Sua mão continuou se movendo em seu pau enquanto ele pensava na própria filha. Como ela o tinha montado, esfregando-se para cima e para baixo em sua ereção. Como ele tinha sido capaz de sentir o calor de sua virilha através das roupas íntimas, apenas finas camadas de algodão separando seus órgãos genitais. Como ela estava tão molhada que tinha encharcado a calcinha, como ela tinha soltado pequenos gemidos de prazer enquanto ele a segurava e ela se esfregava contra ele. Ele pensou nela nua, lembrando-se dela no sofá ao lado dele, suas pernas bem abertas enquanto se masturbava. Seus mamilos eretos em seus seios perfeitos, apontando para o teto enquanto ela arqueava as costas em prazer.
Ele sentiu seu segundo orgasmo se aproximando enquanto pensava em Emma tendo um orgasmo, o olhar em seu rosto quando ela encontrou seu olhar fixo, seus gemidos altos de prazer abafando os sons da tela da TV. Ele estava tão excitado pensando nela, em como ela tinha se masturbado na frente dele. Ele a queria. Ele a queria de maneiras que um pai nunca deveria pensar sobre sua filha. Se ela fosse apenas uma outra adolescente, se ele não fosse seu pai, ele a teria trazido de volta para o quarto do hotel e eles estariam fodendo agora mesmo. Ele estaria entre suas pernas abertas enquanto ela se deitava na cama. Ele estaria dentro dela, fazendo-a gemer e suspirar até o clímax. Ele a faria gritar de prazer no travesseiro enquanto a fodia por trás.
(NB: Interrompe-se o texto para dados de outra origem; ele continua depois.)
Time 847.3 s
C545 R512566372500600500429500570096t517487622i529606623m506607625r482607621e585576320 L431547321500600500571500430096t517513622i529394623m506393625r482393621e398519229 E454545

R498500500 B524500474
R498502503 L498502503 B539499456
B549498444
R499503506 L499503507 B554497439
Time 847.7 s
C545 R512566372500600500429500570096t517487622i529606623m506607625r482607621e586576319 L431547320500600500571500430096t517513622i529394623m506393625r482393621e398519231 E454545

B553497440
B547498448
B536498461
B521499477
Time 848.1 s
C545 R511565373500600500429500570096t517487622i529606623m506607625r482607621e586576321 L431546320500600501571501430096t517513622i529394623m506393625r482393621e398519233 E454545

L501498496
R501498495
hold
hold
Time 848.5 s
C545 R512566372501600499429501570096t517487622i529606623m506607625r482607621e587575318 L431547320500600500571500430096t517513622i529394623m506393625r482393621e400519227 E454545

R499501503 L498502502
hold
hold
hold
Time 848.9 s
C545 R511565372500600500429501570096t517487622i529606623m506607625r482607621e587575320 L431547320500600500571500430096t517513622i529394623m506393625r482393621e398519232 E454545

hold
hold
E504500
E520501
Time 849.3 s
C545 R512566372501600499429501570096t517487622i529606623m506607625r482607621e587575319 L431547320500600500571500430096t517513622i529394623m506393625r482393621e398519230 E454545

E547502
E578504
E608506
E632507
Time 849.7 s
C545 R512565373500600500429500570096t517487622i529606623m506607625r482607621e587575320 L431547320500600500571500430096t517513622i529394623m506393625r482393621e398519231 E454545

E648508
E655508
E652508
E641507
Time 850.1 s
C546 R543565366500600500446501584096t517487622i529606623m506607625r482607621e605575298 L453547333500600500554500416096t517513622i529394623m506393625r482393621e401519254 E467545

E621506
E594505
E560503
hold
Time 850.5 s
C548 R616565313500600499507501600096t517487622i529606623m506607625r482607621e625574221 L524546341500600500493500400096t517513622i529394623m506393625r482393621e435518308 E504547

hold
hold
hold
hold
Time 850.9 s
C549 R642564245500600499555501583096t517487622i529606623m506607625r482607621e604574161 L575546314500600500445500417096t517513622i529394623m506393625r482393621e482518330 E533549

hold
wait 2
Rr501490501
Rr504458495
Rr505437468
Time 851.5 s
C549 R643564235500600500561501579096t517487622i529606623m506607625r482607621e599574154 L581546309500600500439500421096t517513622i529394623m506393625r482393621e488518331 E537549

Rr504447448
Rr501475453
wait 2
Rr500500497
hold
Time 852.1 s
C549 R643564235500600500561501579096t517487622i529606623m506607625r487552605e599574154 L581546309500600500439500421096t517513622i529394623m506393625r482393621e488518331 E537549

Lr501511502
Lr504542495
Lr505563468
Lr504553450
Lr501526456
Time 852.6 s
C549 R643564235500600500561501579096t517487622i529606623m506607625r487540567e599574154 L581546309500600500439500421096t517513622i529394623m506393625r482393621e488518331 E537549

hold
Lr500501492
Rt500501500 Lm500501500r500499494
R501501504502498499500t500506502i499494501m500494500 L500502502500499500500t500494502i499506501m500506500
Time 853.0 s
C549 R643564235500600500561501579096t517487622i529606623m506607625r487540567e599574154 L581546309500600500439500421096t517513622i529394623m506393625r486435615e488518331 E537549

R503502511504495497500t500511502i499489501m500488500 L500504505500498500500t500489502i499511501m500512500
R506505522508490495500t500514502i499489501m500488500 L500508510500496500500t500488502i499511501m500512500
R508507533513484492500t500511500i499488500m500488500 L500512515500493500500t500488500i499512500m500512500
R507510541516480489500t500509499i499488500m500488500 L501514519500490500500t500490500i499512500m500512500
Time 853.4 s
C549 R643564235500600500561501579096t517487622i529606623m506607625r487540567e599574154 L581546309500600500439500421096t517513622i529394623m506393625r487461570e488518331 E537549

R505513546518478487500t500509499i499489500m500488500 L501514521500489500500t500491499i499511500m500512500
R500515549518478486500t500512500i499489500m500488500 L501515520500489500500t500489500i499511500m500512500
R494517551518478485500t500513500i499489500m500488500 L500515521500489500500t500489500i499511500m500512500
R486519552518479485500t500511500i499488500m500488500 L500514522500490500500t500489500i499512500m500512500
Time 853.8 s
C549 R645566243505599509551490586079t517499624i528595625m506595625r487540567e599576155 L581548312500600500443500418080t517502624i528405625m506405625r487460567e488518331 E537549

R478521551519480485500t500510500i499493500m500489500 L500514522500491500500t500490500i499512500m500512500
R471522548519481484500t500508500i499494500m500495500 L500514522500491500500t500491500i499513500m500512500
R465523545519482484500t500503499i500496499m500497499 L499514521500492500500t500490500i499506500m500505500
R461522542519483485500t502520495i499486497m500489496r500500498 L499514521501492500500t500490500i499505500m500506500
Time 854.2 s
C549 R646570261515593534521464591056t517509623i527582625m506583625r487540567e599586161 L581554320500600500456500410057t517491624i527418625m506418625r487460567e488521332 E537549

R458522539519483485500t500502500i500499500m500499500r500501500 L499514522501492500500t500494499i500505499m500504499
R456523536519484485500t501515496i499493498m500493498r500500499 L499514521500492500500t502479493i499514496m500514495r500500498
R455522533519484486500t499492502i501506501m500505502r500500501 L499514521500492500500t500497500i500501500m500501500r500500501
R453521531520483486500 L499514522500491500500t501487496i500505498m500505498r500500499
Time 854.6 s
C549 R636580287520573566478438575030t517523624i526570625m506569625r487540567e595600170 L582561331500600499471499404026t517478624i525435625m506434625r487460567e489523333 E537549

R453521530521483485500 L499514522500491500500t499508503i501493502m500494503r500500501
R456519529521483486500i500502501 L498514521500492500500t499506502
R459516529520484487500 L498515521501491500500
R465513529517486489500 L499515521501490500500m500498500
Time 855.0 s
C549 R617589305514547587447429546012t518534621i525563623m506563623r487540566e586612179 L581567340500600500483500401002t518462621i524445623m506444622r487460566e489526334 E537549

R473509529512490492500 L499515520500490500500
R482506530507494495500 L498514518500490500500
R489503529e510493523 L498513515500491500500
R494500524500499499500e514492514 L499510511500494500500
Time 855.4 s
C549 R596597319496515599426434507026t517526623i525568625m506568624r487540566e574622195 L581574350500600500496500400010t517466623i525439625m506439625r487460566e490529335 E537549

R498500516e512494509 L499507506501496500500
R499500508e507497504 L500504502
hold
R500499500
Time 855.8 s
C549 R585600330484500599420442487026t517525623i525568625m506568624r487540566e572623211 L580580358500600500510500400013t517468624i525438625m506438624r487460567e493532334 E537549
Grossos jatos brancos de porra jorraram do pau de Jon pela segunda vez em quinze minutos. Ele exalou profundamente com o alívio de ter liberado mais de sua frustração sexual daquela manhã. Ele se limpou e olhou para o relógio, percebendo que precisava ir. Enquanto sua mente clareava após o orgasmo, ele pensou no que tinha acabado de fazer, nas imagens mentais para as quais tinha acabado de se masturbar. Ele se repreendeu. Ele não podia pensar esse tipo de coisa com Emma. Ele era seu pai, estava prestes a encontrá-la e almoçar com ela, passar o dia com ela. Ele tinha que parar com esses pensamentos, voltar a pensar nela como pensava dois dias atrás.
Ele precisava reprimir sua nova luxúria por ela, o desejo de transar com ela que ele nem queria admitir que sentia. Caso contrário, corria o risco de deixá-los seguir por um caminho do qual não teriam como voltar atrás. Ele tinha que garantir que não fossem à última sessão no dia seguinte; as coisas já tinham escalado o suficiente, e ele sabia que, se fossem à próxima, se Emma continuasse provocando, eles fariam coisas que pai e filha nenhum jamais deveriam fazer. Mas o pior para Jon era que ele estava começando a perceber que, no fundo, era exatamente isso que ele queria que acontecesse.
Ele puxou suas jeans para cima enquanto se preparava para sair e encontrar Emma no café. Apesar de ter acabado de ter dois orgasmos, já sentia a tesão, a vontade de gozar mais uma vez, crescendo novamente dentro dele. Ele suspirou enquanto vestia o casaco. O resto do dia seria difícil.